Despite being one of the early deathcore bands to successfully add keyboards to their repertoire and become more of a blackened deathcore band 4-5 albums ago, Carnifex has been surpassed by the likes of Shadow of Intent, Mental Cruelty and Lorna Shore when it comes to this supposed ‘blackened deathcore’ sound (and you could make the argument those three all followed Carnifex’s lead..)
Still, they have kicked out a slew of solid albums since 2010s Hell Chose Me, in this more blackened style, even if 2019s World War X seemed to lean more in the direction of the band’s earlier, pure Whitechapel-ish mimicking deathcore and lesson the blackned influence a bit. And with album number 8, Graveside Confessions, the band still seems to be struggling with that balance, now going back to a more symphonic, blackened deathcore sound, as if to compete with the above mentioned bands after hearing the massive albums like Lorna Shore‘s Immortal. Arguably the benchmark for symphonic deathcore right now.
So what we have here is 11 new songs, 3 re-recorded songs from the band’s Dead In My Arms debut, as well as a inexplicable cover of Korn’s “Dead Bodies Everywhere”. The eleven new songs are what you’ve come to expect from Carnifex at this point in their career, they still have a pretty good balance of downtuned, breakdown filled deathcore, mixed with some blacker tremolo picked elements and some sweeping keyboards.
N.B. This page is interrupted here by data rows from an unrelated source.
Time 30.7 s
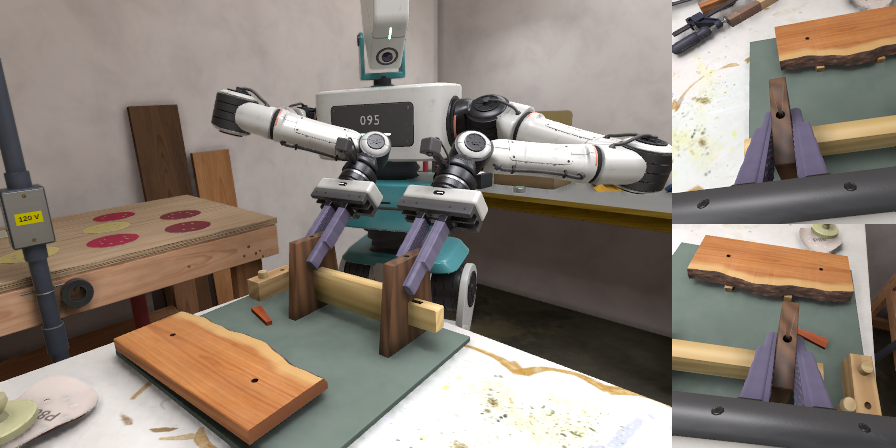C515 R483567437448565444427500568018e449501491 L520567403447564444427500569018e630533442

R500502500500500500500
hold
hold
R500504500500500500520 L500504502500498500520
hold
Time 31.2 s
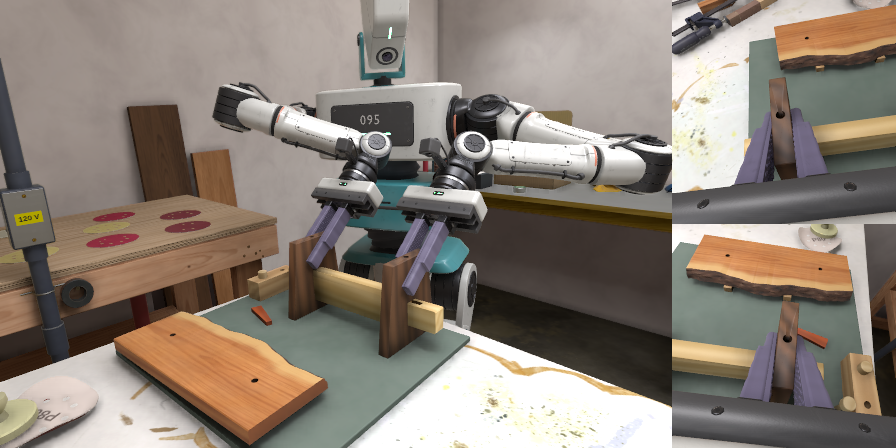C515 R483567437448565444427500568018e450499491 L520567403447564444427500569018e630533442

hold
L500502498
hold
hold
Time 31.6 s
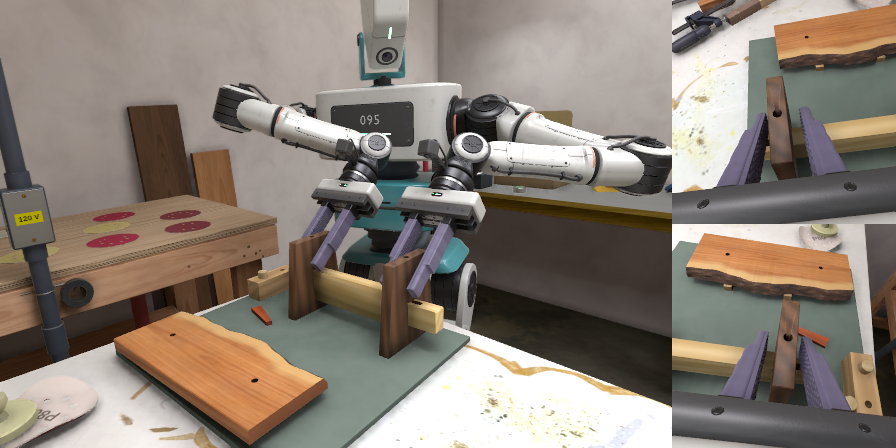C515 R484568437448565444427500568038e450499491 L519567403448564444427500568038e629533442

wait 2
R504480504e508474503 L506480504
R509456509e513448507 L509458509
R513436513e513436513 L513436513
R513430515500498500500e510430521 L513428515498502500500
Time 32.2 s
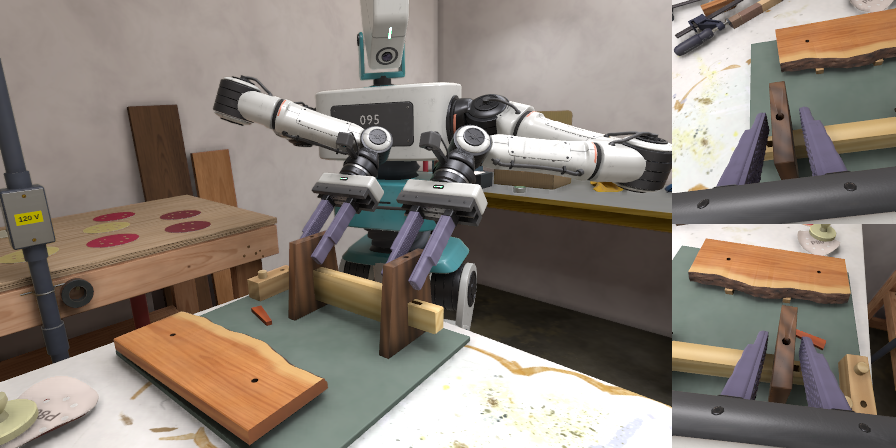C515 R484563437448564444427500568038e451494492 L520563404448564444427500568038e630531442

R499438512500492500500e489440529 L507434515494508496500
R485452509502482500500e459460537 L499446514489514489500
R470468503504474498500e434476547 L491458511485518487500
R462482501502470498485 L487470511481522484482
And the keyboards seem to be more present than World War X, which had some songs that didn’t have them at all. Still, they are never as full on, in your face, symphonic or choral as the above mentioned peers, but more of a subtle glossing but still used effectively as heard on the opening title track, “Seven Souls”, “Pray For Peace”, “Cursed” “Countess of Perpetual Torment”, “Cold Dead Summer and “Alive For the Last Time”, all solid. stout songs with nice breakdowns, blasts and keys. However, “January Nights” is a need less atmospheric acoustic bridge that breaks up the momentum a bit.
The re-recorded songs (“Collaborating Like Killers”, My Heart in Atrophy” and “Slit Wrist Savior”) are a bit of a let down as they simply removed the samples (which the band loved early on), beefed up the production and lessened the metalcore, screamier vocals, but don’t add keyboards from the bands newer sound, which is a shame, as I’d like to have heard these older, more pure deathcore breakdown heavy songs with the blackened influence.
Still, I respect that Carnifex is eight albums in, and still pretty consistently solid, and I’m guessing still moving units for Nuclear Blast, and having seen them live, put on a killer show. I just wish they’d full commit to the symphonics a little more, as when you compare to similar band’s releases this year like Mental Cruelty‘s A Hill to Die Upon or the new Lorna Shore EP, “And I Retunr to Nothningness“, Carnifex is lagging a little bit behind on both symphonics and nasty breakdowns.